Ficción basada en hechos reales, en viejas estafas que reviven episodios del pasado porteño en libros que evocamos al conocer esas herméticas bóvedas que esconden historia y leyenda.

Y sobreviven otras bóvedas por el grafiteado centro económico de Valparaíso. Están las bien cuidadas del Banco Chile y las del magnífico edificio del antiguo Banco Anglo Sud Americano Ltd. hoy bajo el pabellón español. Allí conocimos una balanza de precisión donde se pesaban, una por una, las monedas de oro para asegurar su exacto valor.

Se guardaban valores, billetes, especialmente las otrora importantes libras esterlinas.

En las segurísimas bóvedas de la desaparecida sucursal porteña del Banco Central, hoy ocupadas por la Aduana, se atesoraban monedas de oro. Pesadas y costosas puertas que se abrían por un sistema de relojería y, dice el mito urbano, estaban diseñadas para soportar un ataque nuclear.

100 pesos oro

Allí, hasta pocos años se podían comprar monedas chilenas de 100 pesos oro. Una señorita nada de fea pero de mal genio, sometía al comprador a un examen, exigiendo de partida el pago en efectivo. Algunos las compraban como ahorro. Oro, lo más seguro de todo, afirman los previsores. Otros las adquirían, simplemente, para adornar uno de esos prendedores de señora que ya no se usan. ¿Pasados de moda? No, peligrosos, pues son tentación para esos malandrines que roban sin piedad hasta pequeñas gargantillas con medallitas milagrosas. No los condenarán en este mundo, pero en el más allá, sin duda, les pasarán la cuenta.

Y siguiendo con historias de bóvedas y oro es inevitable recordar a Alfredo Paraff, un químico francés que llegó a Chile en 1877, cuando el país vivía una de sus tantas crisis y estaba al borde de la guerra con sus vecinos del norte y tal vez con los de otro lado de la cordillera.

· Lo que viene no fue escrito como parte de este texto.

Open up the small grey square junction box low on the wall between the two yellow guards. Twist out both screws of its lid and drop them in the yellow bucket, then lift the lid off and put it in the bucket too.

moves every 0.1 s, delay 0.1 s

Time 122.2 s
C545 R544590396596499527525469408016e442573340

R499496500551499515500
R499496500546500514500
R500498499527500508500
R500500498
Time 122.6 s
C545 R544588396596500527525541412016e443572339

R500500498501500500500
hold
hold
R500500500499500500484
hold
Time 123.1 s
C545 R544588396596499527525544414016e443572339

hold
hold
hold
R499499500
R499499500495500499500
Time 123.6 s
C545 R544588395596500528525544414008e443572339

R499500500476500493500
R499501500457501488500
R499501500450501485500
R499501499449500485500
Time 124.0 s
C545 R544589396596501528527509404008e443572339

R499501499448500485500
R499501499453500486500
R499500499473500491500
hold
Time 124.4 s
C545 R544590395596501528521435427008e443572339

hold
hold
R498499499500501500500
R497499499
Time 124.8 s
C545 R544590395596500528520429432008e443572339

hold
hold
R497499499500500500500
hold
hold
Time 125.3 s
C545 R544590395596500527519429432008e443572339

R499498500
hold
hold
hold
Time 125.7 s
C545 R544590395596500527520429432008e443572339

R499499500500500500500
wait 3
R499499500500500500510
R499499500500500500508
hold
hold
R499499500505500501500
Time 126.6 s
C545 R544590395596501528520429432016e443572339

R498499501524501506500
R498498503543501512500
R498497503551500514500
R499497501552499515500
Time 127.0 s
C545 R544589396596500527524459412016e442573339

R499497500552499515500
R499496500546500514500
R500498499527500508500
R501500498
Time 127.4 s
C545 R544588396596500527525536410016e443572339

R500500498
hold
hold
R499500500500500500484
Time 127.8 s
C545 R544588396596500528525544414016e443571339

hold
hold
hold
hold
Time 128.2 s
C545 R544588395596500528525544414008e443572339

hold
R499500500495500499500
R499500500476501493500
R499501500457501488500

El personaje se vendía bien y los provincianos chilenos, originarios o no, se deslumbraban por los extranjeros. Paraff presentó con éxito y con supuestas pruebas científicas, un método que permitía sacar grandes cantidades de oro de restos minerales. La "papa misma" y hasta el Presidente Aníbal Pinto se compró la historia.

Grandes inversiones hasta que la pirámide se derrumbó y el país deslumbrado y soñador, especialidad de la casa, volvió a la triste realidad. Paraff era un estafador.

A lo mejor en alguna bóveda por ahí se guardaba del oro del francés, de una falsedad digna de Judas.

De cualquier modo el oro sigue teniendo valor a través de los siglos incluyendo este cibernético XXI y guardarlo, ya sea enterrado en el patio -no se oxida, sepa usted-, o en una bóveda es un rito que practican previsores y más que nada esos codiciosos que son parte de la humanidad.